Murray left to tell the kids what he could. Within an hour, some neighbors showed up to take their place with the Wolfe children. Dan left quietly after an agent arrived to keep his own vigil in the waiting room. Moira was probably their only link with Cortez, and that meant that her life was potentially in danger from hands other than her own. Murray got to the office just after nine, his mood still quiet and angry when he arrived. There were three agents waiting for him, and he waved them to follow.

“Okay, what have you found out?”

” ‘Mr. ‘Díaz’ used an American Express card at The Hideaway. We’ve identified the number at two airline ticket counters – thank God for those credit – checking computers. Right after he dropped Mrs. Wolfe off, he caught a flight out of Dulles to Atlanta, and from there to Panama. That’s where he disappeared. He must have paid cash for the next ticket, ’cause there’s no record of a Juan Díaz on any flight that evening. The counter clerk at Dulles remembers him – he was in a hurry to catch the Atlanta flight. The description matches the one we already have. However he got into the country last week, it wasn’t Dulles. We’re running computer records now, ought to have an answer later this morning – call it an even-money chance to figure his route in. I’m betting on one of the big hubs, Dallas-Fort Worth, Kansas City, Chicago, one of them. But that’s not the interesting thing we’ve discovered.

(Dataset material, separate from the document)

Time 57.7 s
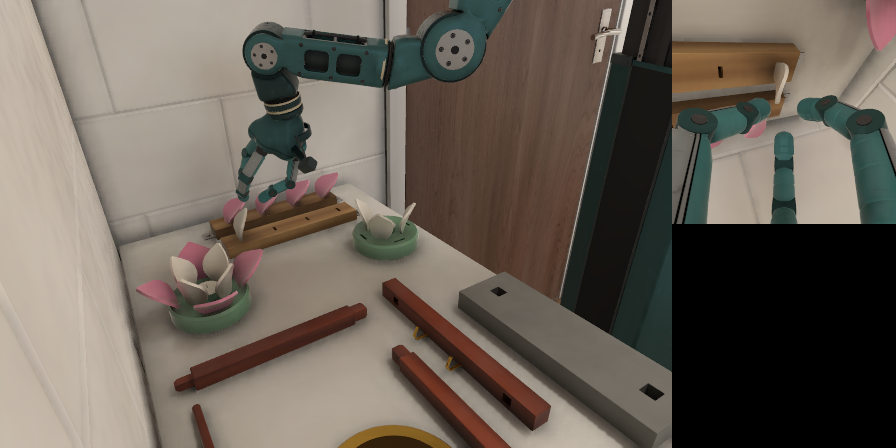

“American Express just discovered that it has a bunch of cards for Juan Díaz. Several have been generated recently, and they don’t know how.”

“Oh?” Murray poured some coffee. “How come they weren’t noticed?”

“For one thing, the statements are paid on time and in full, so that dog didn’t bark. The addresses are all slightly different, and the name itself isn’t terribly unusual, so a casual look at the records won’t tip anyone off. What it looks like is that somebody has a way to tap into their computer system – all the way into the executive programming, and that might be another lead for us to run down. He’s probably been staying with the name in case Moira gets a look at the card. But what it has told us is that he’s made five trips to the D.C. area in the past four months. Somebody is playing with the AmEx computer system, somebody good. Somebody,” the agent went on, “good enough to tap into a lot of computers. This guy can generate complete credit lines for Cortez or anyone else. There ought to be a way to check that out, but I wouldn’t be real hopeful about running him down fast.”